20.02.2012 · Er will eine Mitmachpartei in einer Mitmachdemokratie. Aber nur wer mitmacht, darf auch mitmachen. Mehr Macht ist nicht.
Von Jasper von AltenbockumDer größte aller Mitmacher, Horst Seehofer, kann derzeit leider nicht so richtig mitmachen. Die Ablenkung des CSU-Vorsitzenden von seinen bayerischen Ämtern - er vertritt als amtierender Präsident des Bundesrats den Bundespräsidenten - nutzen deshalb verärgerte Parteifreunde (es sind die altbekannten), seinen Führungsstil zu kritisieren.
Seehofer propagiere die Mitmachpartei, watsche aber die Leute ab, die mitmachen wollten. So reden Leute, die nicht so mitmachen, wie sich das der größte aller Mitmachparteichefs wünscht.
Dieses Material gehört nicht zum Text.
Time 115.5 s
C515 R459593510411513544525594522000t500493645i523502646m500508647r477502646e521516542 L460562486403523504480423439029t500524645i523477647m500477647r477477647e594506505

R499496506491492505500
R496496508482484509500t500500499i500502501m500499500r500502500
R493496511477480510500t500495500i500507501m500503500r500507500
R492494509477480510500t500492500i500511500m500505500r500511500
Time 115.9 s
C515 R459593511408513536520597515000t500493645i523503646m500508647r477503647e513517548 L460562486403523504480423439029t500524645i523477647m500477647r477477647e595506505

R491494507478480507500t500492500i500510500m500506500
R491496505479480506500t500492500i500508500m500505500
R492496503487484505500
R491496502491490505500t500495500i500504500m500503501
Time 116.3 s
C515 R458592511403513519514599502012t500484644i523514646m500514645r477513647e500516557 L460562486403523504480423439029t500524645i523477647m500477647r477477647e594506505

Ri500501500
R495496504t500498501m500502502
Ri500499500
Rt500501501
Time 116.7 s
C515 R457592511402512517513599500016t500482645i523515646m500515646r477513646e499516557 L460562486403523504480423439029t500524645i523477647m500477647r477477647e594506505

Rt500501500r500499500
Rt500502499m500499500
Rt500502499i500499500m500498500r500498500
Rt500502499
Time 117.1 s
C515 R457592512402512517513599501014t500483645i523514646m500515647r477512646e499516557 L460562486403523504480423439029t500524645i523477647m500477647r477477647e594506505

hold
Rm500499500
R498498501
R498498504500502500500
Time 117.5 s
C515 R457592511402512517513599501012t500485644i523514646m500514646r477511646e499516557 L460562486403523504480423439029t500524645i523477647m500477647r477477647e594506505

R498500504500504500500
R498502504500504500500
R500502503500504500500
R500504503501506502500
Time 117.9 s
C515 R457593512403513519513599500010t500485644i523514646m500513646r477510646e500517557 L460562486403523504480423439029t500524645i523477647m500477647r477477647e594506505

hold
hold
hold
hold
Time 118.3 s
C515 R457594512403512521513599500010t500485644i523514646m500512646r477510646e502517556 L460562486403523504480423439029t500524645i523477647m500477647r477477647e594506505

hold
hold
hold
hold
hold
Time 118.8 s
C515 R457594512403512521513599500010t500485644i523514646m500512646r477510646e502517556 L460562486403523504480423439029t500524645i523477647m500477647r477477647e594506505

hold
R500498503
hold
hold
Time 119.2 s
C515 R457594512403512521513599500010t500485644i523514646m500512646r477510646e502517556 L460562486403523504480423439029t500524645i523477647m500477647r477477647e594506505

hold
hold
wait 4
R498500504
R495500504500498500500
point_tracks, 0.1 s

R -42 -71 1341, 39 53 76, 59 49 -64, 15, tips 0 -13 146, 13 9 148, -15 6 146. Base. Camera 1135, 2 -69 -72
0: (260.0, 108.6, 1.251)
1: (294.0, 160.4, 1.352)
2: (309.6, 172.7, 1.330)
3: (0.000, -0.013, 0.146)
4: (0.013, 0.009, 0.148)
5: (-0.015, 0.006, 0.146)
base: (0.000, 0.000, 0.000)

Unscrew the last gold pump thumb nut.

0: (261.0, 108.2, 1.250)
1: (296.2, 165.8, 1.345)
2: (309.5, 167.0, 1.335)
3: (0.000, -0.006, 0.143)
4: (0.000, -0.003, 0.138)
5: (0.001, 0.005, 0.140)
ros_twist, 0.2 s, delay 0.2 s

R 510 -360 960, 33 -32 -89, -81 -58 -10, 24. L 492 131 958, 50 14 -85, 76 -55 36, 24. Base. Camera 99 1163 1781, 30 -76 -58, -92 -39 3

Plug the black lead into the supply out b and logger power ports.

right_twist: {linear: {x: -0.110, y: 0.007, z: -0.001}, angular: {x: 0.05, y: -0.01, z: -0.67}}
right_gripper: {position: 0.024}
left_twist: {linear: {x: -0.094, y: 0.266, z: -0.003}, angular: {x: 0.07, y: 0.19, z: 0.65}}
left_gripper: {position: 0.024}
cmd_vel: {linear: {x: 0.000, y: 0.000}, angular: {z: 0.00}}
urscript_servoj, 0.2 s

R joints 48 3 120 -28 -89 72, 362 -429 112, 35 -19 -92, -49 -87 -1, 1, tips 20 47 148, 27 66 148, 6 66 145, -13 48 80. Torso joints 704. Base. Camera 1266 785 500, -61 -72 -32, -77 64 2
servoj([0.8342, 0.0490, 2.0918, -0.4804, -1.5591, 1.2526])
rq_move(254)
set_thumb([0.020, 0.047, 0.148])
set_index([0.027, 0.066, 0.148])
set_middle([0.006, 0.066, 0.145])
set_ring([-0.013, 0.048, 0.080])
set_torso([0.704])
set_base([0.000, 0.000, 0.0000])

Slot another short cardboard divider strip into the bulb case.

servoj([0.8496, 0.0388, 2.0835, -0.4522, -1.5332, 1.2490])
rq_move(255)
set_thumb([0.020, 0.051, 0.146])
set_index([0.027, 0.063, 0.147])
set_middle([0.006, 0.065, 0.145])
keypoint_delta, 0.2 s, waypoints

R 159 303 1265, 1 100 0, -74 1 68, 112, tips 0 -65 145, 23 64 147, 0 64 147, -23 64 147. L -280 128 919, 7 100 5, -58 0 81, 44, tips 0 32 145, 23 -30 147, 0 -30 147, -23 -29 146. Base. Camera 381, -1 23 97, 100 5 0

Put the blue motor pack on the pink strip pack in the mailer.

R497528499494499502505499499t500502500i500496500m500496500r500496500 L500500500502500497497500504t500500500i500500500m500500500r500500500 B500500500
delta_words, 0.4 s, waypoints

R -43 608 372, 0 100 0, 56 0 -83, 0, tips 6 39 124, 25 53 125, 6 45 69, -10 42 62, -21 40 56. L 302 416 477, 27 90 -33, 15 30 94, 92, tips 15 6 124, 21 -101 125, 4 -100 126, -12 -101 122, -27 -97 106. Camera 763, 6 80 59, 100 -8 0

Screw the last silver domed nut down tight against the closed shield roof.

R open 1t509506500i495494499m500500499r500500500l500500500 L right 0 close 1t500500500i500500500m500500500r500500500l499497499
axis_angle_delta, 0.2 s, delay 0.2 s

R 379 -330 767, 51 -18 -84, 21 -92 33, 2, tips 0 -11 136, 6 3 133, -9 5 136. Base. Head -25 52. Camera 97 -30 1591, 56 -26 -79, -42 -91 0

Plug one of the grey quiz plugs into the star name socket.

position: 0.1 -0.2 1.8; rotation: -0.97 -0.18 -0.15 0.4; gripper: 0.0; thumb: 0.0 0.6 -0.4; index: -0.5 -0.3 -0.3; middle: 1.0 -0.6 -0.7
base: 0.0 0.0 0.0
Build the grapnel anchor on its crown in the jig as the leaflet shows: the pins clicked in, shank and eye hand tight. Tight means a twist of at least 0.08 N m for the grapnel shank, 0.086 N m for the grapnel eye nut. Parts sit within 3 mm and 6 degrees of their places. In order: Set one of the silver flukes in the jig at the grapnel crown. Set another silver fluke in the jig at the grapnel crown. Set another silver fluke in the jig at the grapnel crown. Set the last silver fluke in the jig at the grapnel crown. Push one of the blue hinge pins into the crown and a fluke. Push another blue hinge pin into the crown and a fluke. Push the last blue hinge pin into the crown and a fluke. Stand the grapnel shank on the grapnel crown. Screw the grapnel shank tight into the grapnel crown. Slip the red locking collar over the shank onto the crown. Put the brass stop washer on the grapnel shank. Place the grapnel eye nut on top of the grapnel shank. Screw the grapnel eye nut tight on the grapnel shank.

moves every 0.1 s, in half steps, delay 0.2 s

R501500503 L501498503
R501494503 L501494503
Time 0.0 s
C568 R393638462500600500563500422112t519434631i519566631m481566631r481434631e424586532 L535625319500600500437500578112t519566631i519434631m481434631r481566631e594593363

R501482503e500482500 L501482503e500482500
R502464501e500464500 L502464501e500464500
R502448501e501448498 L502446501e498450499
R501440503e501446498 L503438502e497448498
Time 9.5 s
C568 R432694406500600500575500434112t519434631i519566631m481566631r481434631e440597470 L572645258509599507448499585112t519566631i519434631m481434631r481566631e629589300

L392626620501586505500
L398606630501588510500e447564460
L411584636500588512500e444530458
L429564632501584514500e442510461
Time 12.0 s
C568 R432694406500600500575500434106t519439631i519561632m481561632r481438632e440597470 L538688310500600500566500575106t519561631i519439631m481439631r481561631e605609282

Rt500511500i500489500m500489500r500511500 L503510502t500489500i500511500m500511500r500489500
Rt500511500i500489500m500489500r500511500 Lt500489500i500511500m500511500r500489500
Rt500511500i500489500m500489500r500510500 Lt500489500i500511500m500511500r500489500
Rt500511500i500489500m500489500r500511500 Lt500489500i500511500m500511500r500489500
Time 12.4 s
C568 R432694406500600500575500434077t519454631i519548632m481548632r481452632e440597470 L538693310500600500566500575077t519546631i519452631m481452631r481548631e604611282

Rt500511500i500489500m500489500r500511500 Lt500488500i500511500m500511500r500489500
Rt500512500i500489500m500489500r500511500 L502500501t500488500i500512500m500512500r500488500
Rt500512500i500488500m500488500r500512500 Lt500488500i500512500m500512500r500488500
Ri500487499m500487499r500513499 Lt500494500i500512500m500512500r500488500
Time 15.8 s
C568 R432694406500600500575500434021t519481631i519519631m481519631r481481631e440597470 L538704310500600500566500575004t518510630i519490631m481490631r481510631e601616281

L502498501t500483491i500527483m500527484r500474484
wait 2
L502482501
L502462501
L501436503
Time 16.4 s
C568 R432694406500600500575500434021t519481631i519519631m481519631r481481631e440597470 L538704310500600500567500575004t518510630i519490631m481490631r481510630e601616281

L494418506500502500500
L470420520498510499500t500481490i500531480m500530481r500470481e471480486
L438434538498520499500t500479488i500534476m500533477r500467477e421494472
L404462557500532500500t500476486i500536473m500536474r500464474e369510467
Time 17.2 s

Entzündet hatte sich die Kritik vor allem an der wiederholt vorgetragenen Idee des Ministerpräsidenten, in Fragen der Euro-Rettung künftig ganz nach Art einer Mitmachdemokratie das ganze Volk mitmachen zu lassen. Auch da gilt natürlich, dass möglichst so mitgemacht wird, wie es sich die Mitmachpartei wünscht.
Doch in Europafragen ist das noch viel weniger wahrscheinlich als in Parteifragen. Lästige „Befindlichkeiten“ macht Seehofer dafür verantwortlich. Der Kurs der Partei könne sich danach nicht richten.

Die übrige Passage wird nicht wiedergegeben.